El Caminante •Capítulo 5•

El último sueño

 

«Has sido tocado por el sol, mi niño. Grandes cosas te aguardan».

Una vez más las palabras de tía Eraide resonaron en su cabeza, pero esta vez tenían cierto tono doloroso de burla mordaz. Mael esbozó una mueca y, de haber tenido fuerzas, habría soltado una carcajada. Tocado por el sol… Era irónico.
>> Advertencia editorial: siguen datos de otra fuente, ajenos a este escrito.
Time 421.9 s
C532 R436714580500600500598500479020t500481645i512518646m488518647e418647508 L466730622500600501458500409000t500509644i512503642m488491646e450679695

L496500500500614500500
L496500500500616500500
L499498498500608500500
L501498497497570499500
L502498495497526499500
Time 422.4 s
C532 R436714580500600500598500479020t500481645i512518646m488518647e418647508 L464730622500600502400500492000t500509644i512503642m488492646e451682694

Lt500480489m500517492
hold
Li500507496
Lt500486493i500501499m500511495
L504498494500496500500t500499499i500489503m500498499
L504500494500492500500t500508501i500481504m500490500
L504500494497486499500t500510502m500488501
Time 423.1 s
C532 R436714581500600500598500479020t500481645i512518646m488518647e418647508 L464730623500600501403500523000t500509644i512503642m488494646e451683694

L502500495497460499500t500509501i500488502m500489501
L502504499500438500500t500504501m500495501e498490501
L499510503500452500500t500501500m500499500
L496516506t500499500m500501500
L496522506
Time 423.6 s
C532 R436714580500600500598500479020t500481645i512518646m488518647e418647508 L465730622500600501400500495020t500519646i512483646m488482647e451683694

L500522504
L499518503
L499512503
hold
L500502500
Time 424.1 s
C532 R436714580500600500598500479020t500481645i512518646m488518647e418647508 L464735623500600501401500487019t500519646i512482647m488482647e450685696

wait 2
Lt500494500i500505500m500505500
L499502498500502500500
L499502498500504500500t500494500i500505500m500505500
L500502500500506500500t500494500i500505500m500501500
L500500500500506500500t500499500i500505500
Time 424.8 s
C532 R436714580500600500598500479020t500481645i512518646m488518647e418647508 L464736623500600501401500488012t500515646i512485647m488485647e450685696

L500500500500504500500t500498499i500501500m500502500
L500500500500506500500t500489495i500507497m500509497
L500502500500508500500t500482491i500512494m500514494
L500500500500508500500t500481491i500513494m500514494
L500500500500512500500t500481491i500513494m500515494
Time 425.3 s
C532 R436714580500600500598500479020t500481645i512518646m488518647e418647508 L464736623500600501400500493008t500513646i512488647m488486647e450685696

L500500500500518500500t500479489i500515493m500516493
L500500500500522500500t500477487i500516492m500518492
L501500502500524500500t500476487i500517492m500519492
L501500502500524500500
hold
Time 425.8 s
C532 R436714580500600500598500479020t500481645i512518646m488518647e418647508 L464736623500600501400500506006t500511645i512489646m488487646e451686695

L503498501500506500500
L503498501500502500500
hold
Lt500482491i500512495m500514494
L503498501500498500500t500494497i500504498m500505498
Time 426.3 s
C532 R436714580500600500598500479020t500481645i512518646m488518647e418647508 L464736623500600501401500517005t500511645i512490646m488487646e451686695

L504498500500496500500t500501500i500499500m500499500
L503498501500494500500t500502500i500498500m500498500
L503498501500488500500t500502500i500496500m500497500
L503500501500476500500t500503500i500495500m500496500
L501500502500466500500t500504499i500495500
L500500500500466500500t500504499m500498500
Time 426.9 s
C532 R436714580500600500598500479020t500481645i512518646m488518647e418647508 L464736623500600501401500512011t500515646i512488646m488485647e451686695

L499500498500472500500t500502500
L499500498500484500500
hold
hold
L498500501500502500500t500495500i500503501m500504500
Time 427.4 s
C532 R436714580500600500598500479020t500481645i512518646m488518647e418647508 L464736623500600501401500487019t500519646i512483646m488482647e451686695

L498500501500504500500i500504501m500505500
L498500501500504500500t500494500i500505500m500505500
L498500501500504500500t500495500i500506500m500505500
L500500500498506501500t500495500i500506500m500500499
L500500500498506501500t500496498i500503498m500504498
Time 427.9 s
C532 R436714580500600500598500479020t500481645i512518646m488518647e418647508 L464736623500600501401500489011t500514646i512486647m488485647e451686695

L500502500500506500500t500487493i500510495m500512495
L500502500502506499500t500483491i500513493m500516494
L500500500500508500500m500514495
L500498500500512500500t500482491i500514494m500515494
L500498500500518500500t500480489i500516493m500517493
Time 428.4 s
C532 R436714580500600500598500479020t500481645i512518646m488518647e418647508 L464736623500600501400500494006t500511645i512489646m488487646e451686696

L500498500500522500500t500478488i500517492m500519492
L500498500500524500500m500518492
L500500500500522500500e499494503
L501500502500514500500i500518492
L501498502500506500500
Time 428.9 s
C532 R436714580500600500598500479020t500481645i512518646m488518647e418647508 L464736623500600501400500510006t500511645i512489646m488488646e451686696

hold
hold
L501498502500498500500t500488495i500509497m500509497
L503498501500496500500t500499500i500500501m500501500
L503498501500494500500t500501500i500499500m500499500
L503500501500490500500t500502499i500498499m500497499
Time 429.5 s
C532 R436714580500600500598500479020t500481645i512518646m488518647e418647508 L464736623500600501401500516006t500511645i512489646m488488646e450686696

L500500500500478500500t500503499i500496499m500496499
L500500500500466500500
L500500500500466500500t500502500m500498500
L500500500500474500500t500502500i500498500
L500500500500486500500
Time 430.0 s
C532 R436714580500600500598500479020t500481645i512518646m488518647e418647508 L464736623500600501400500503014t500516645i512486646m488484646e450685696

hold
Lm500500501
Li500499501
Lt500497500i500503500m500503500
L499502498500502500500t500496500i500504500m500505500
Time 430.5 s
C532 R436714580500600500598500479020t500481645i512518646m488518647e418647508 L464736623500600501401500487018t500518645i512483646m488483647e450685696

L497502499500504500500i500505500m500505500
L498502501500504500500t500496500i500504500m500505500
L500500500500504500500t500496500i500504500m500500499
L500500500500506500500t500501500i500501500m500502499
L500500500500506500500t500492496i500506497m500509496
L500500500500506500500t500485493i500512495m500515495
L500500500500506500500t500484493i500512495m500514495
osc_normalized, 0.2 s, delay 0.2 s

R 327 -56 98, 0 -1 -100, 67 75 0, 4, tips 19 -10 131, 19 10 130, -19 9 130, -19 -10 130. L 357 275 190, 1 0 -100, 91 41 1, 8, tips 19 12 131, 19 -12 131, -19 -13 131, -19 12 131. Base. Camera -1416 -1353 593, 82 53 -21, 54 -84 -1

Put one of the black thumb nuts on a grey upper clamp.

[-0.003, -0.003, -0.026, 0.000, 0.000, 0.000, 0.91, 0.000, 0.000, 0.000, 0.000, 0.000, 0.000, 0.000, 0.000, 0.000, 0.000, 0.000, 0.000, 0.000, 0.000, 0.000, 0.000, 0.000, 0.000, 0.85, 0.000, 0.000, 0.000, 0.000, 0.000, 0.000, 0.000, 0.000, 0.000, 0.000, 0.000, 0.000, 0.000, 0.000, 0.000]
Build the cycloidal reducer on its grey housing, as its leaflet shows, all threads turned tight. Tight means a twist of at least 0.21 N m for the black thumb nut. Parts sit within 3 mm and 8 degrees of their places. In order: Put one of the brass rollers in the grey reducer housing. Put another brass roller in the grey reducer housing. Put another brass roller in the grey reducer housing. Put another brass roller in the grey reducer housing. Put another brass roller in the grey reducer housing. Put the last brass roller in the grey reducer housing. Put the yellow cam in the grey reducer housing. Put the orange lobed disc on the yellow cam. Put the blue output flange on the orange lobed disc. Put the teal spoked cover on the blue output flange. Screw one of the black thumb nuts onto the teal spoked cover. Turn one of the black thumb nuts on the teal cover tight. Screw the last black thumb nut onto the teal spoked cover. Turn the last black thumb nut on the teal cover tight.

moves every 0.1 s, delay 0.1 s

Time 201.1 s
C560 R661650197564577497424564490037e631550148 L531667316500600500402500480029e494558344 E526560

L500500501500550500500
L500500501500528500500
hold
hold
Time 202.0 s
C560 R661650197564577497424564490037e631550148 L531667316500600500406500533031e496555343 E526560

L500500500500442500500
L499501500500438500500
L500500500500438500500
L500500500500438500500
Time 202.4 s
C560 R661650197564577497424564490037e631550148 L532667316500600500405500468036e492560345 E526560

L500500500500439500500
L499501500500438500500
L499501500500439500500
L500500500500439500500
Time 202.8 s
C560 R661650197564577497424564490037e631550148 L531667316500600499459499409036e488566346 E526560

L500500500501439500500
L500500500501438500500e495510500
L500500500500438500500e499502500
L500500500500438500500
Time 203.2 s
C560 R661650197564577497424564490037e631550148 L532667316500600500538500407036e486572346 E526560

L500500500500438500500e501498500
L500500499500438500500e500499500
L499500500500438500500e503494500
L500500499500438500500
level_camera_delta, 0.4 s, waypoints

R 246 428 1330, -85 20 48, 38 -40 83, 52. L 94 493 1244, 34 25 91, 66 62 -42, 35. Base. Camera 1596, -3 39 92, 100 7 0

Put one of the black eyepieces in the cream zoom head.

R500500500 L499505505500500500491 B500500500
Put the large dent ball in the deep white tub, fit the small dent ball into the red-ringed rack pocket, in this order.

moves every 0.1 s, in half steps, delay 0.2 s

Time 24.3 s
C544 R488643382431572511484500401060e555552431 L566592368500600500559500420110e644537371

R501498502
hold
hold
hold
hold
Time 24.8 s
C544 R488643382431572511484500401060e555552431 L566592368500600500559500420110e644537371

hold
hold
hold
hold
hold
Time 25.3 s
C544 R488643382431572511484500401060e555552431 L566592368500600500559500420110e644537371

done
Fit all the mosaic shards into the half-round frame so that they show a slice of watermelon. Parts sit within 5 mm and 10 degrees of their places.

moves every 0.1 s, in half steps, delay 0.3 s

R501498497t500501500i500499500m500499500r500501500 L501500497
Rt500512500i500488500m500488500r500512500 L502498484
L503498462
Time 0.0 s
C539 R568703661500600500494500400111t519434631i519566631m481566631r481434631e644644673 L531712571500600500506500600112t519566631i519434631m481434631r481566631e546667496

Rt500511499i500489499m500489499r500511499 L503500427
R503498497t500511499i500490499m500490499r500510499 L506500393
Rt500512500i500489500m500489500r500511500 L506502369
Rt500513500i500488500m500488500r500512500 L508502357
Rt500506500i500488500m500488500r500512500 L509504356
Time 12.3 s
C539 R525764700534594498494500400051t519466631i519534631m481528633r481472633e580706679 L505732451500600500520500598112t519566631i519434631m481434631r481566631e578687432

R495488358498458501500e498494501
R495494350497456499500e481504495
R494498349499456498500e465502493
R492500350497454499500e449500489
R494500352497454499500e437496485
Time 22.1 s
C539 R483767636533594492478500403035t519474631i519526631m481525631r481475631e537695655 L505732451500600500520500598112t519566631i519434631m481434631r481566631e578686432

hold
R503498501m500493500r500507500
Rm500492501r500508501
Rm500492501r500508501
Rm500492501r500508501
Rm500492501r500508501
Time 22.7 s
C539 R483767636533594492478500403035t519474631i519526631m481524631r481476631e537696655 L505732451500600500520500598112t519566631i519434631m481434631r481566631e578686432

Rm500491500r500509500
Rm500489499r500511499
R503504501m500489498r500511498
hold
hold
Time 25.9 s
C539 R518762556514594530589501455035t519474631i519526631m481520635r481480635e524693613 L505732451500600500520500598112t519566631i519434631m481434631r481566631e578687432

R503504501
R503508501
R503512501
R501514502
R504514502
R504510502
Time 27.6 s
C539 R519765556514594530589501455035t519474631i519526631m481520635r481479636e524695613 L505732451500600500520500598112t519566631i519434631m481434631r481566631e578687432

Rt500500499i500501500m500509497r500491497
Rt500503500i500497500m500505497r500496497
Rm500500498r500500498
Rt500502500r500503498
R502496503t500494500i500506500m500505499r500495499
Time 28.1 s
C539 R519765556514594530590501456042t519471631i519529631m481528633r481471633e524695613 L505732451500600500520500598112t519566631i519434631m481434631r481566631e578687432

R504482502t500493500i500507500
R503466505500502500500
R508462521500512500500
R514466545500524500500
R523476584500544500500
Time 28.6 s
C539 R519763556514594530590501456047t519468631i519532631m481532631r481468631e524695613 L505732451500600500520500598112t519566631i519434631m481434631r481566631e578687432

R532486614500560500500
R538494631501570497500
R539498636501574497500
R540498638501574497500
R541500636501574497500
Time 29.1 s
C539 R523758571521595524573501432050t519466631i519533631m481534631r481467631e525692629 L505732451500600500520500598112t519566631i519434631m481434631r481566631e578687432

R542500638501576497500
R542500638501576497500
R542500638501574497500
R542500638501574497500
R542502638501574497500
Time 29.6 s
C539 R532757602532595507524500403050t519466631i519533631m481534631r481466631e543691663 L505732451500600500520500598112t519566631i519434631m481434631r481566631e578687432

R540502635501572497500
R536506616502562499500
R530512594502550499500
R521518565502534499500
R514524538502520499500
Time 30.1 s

El sol brillaba en lo alto del cielo sin una mísera nube que cubriera su cegadora luz y descargaba con rabia toda su fuerza contra el chiquillo semiconsciente y casi desnudo que yacía estirado en el medio de aquel patio. No había porches ni paredes cercanas que pudieran hacerle sombra. Solo el sol sobre su cabeza, levantando la piel de su cuerpo ya cubierta de ampollas.

«Tocado por el sol…».

La cadena se agarraba en una argolla en el centro y se cerraba alrededor de su cuello en un collar disciplinario como los que se usaban para amaestrar animales. Estaba bloqueado para que no pudiera abrirse demasiado y la presa siempre era estrecha. Muy estrecha. Tan estrecha que tragar saliva ya era doloroso.

Tenía sed.

Mael entreabrió los ojos y giró la cabeza. La jarra estaba allí, tan cerca y a la vez tan lejos. En el interior de aquella vasija de barro oscuro lo aguardaba agua, agua fresca. Solo tenía que estirarse y cogerla. Solo alargar el brazo unas pulgadas, solo un poco más.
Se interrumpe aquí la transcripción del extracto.